Does this mean that you can reach around shm_open and manipulate the object directly? Not exactly. POSIX states: “It is unspecified whether the name appears in the file system and is visible to other functions that take pathnames as arguments.”
The big difference between POSIX and SysV shared memory is how you refer to the segment — SysV uses a numeric key, while POSIX uses a path.
mmap
The last way of sharing memory involves no specialized APIs. It’s just plain ol’ mmap on an open file. For completeness, here’s the function:
void mmap_shm() { int fd; void *ptr; fd = open("/tmp/blah", O_RDWR | O_CREAT, 0666); printf("open returned %d (%d: %s)\n", fd, errno, strerror(errno)); ftruncate(fd, 4096); /* IMPORTANT! */ ptr = mmap(NULL, 4096, PROT_READ | PROT_WRITE, MAP_SHARED, fd, 0); printf("mmap returned %p (%d: %s)\n", ptr, errno, strerror(errno)); }
It is very similar to the POSIX shm code example. As before, we need the ftruncate to make the shared file non-empty.
pmap
In case you’ve wondered what SysV or POSIX shm segments look like on Illumos, here’s the pmap output for a process that basically runs the first two examples above.
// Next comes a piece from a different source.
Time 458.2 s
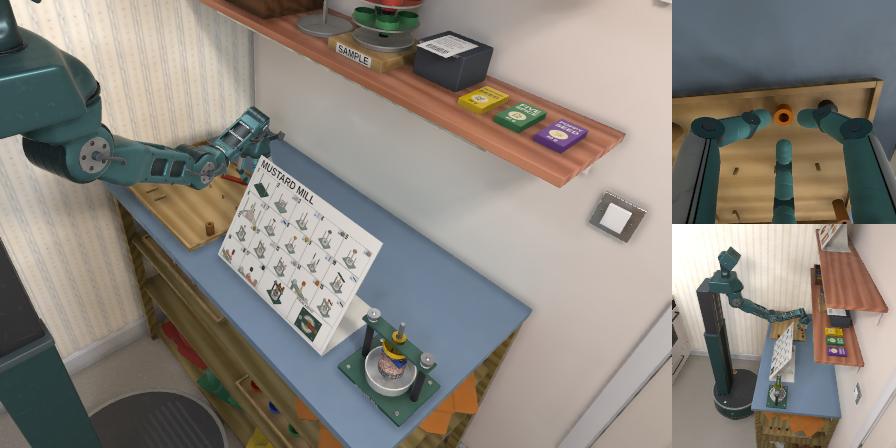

6343: ./a.out 0000000000400000 8K r-x-- /storage/home/jeffpc/src/shm/a.out 0000000000411000 4K rw--- /storage/home/jeffpc/src/shm/a.out 0000000000412000 16K rw--- [ heap ] FFFFFD7FFF160000 4K rwxs- [ dism shmid=0x13 ] FFFFFD7FFF170000 4K rw-s- /tmp/.SHMDblah FFFFFD7FFF180000 24K rwx-- [ anon ] FFFFFD7FFF190000 4K rwx-- [ anon ] FFFFFD7FFF1A0000 1596K r-x-- /lib/amd64/libc.so.1 FFFFFD7FFF33F000 52K rw--- /lib/amd64/libc.so.1 FFFFFD7FFF34C000 8K rw--- /lib/amd64/libc.so.1 FFFFFD7FFF350000 4K rwx-- [ anon ] FFFFFD7FFF360000 4K rwx-- [ anon ] FFFFFD7FFF370000 4K rw--- [ anon ] FFFFFD7FFF380000 4K rw--- [ anon ] FFFFFD7FFF390000 4K rwx-- [ anon ] FFFFFD7FFF393000 348K r-x-- /lib/amd64/ld.so.1 FFFFFD7FFF3FA000 12K rwx-- /lib/amd64/ld.so.1 FFFFFD7FFF3FD000 8K rwx-- /lib/amd64/ld.so.1 FFFFFD7FFFDFD000 12K rw--- [ stack ] total 2120K
You can see that the POSIX shm file got mapped in the standard way (address FFFFFD7FFF170000). The SysV shm segment is special — it is not a plain old memory map (address FFFFFD7FFF160000).
That’s it for today. I’m going to talk about segment types in the different post in the near future.